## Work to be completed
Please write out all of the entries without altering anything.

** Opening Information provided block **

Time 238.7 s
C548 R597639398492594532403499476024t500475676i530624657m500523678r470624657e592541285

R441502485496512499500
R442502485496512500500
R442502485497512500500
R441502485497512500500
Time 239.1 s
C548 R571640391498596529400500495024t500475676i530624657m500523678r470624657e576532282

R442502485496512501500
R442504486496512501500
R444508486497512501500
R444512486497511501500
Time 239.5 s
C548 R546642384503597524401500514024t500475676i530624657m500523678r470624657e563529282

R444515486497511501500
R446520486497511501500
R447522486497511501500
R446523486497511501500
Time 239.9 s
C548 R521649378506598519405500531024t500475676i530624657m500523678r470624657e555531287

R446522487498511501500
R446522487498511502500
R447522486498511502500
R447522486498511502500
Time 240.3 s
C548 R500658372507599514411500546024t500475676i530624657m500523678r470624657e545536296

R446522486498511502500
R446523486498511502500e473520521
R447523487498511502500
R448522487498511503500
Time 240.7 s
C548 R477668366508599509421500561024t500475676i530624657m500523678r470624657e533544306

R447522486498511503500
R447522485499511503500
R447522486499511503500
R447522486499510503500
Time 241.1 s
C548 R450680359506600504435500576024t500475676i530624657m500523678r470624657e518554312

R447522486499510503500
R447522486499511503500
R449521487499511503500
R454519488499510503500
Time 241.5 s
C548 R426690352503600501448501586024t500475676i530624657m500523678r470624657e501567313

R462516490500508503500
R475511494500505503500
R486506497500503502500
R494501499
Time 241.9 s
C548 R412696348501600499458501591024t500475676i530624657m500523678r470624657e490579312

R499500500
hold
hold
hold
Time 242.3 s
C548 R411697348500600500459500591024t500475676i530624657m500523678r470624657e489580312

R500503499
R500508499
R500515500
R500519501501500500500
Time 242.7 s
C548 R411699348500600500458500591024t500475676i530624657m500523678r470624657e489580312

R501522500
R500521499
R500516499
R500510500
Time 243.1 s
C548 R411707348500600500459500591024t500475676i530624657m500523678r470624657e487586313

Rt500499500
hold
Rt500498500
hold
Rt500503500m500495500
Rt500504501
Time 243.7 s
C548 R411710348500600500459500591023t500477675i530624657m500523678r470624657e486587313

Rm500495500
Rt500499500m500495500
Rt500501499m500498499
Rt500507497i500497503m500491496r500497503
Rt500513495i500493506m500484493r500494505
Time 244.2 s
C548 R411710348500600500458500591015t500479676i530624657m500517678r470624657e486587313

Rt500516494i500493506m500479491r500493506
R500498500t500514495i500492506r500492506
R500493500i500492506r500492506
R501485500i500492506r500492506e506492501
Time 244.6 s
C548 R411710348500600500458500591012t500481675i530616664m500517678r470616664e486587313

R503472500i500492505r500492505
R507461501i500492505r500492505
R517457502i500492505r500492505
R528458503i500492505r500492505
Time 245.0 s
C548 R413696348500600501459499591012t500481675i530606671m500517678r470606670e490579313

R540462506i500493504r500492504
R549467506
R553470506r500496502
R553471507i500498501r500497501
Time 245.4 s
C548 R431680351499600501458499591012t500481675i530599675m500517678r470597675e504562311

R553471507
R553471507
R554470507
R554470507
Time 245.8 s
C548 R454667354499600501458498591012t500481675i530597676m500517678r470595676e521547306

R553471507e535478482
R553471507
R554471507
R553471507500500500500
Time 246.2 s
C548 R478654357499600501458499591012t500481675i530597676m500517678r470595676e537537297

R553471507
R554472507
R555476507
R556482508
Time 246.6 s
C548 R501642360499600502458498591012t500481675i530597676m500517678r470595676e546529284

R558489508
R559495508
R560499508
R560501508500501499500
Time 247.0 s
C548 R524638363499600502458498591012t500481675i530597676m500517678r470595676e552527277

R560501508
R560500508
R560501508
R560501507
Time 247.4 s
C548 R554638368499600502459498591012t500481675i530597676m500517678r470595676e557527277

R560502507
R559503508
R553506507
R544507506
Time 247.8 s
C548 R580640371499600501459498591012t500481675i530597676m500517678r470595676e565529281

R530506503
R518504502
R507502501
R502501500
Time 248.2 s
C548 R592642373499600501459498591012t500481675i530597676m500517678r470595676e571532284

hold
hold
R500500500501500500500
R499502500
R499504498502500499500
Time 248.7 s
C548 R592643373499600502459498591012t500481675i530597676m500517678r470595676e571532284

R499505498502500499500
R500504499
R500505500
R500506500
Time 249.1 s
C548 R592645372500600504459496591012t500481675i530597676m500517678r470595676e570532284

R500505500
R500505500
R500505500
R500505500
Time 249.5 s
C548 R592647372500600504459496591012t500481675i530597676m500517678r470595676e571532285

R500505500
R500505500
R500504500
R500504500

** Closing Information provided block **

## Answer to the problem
Time 238.7 s
C548 R597639398492594532403499476024t500475676i530624657m500523678r470624657e592541285

R441502485496512499500
R442502485496512500500
R442502485497512500500
R441502485497512500500
Time 239.1 s
C548 R571640391498596529400500495024t500475676i530624657m500523678r470624657e576532282

R442502485496512501500
R442504486496512501500
R444508486497512501500
R444512486497511501500
Time 239.5 s
C548 R546642384503597524401500514024t500475676i530624657m500523678r470624657e563529282

R444515486497511501500
R446520486497511501500
R447522486497511501500
R446523486497511501500
Time 239.9 s
C548 R521649378506598519405500531024t500475676i530624657m500523678r470624657e555531287

R446522487498511501500
R446522487498511502500
R447522486498511502500
R447522486498511502500
Time 240.3 s
C548 R500658372507599514411500546024t500475676i530624657m500523678r470624657e545536296

R446522486498511502500
R446523486498511502500e473520521
R447523487498511502500
R448522487498511503500
Time 240.7 s
C548 R477668366508599509421500561024t500475676i530624657m500523678r470624657e533544306

R447522486498511503500
R447522485499511503500
R447522486499511503500
R447522486499510503500
Time 241.1 s
C548 R450680359506600504435500576024t500475676i530624657m500523678r470624657e518554312

R447522486499510503500
R447522486499511503500
R449521487499511503500
R454519488499510503500
Time 241.5 s
C548 R426690352503600501448501586024t500475676i530624657m500523678r470624657e501567313

R462516490500508503500
R475511494500505503500
R486506497500503502500
R494501499
Time 241.9 s
C548 R412696348501600499458501591024t500475676i530624657m500523678r470624657e490579312

R499500500
hold
hold
hold
Time 242.3 s
C548 R411697348500600500459500591024t500475676i530624657m500523678r470624657e489580312

R500503499
R500508499
R500515500
R500519501501500500500
Time 242.7 s
C548 R411699348500600500458500591024t500475676i530624657m500523678r470624657e489580312

R501522500
R500521499
R500516499
R500510500
Time 243.1 s
C548 R411707348500600500459500591024t500475676i530624657m500523678r470624657e487586313

Rt500499500
hold
Rt500498500
hold
Rt500503500m500495500
Rt500504501
Time 243.7 s
C548 R411710348500600500459500591023t500477675i530624657m500523678r470624657e486587313

Rm500495500
Rt500499500m500495500
Rt500501499m500498499
Rt500507497i500497503m500491496r500497503
Rt500513495i500493506m500484493r500494505
Time 244.2 s
C548 R411710348500600500458500591015t500479676i530624657m500517678r470624657e486587313

Rt500516494i500493506m500479491r500493506
R500498500t500514495i500492506r500492506
R500493500i500492506r500492506
R501485500i500492506r500492506e506492501
Time 244.6 s
C548 R411710348500600500458500591012t500481675i530616664m500517678r470616664e486587313

R503472500i500492505r500492505
R507461501i500492505r500492505
R517457502i500492505r500492505
R528458503i500492505r500492505
Time 245.0 s
C548 R413696348500600501459499591012t500481675i530606671m500517678r470606670e490579313

R540462506i500493504r500492504
R549467506
R553470506r500496502
R553471507i500498501r500497501
Time 245.4 s
C548 R431680351499600501458499591012t500481675i530599675m500517678r470597675e504562311

R553471507
R553471507
R554470507
R554470507
Time 245.8 s
C548 R454667354499600501458498591012t500481675i530597676m500517678r470595676e521547306

R553471507e535478482
R553471507
R554471507
R553471507500500500500
Time 246.2 s
C548 R478654357499600501458499591012t500481675i530597676m500517678r470595676e537537297

R553471507
R554472507
R555476507
R556482508
Time 246.6 s
C548 R501642360499600502458498591012t500481675i530597676m500517678r470595676e546529284

R558489508
R559495508
R560499508
R560501508500501499500
Time 247.0 s
C548 R524638363499600502458498591012t500481675i530597676m500517678r470595676e552527277

R560501508
R560500508
R560501508
R560501507
Time 247.4 s
C548 R554638368499600502459498591012t500481675i530597676m500517678r470595676e557527277

R560502507
R559503508
R553506507
R544507506
Time 247.8 s
C548 R580640371499600501459498591012t500481675i530597676m500517678r470595676e565529281

R530506503
R518504502
R507502501
R502501500
Time 248.2 s
C548 R592642373499600501459498591012t500481675i530597676m500517678r470595676e571532284

hold
hold
R500500500501500500500
R499502500
R499504498502500499500
Time 248.7 s
C548 R592643373499600502459498591012t500481675i530597676m500517678r470595676e571532284

R499505498502500499500
R500504499
R500505500
R500506500
Time 249.1 s
C548 R592645372500600504459496591012t500481675i530597676m500517678r470595676e570532284

R500505500
R500505500
R500505500
R500505500
Time 249.5 s
C548 R592647372500600504459496591012t500481675i530597676m500517678r470595676e571532285

R500505500
R500505500
R500504500
R500504500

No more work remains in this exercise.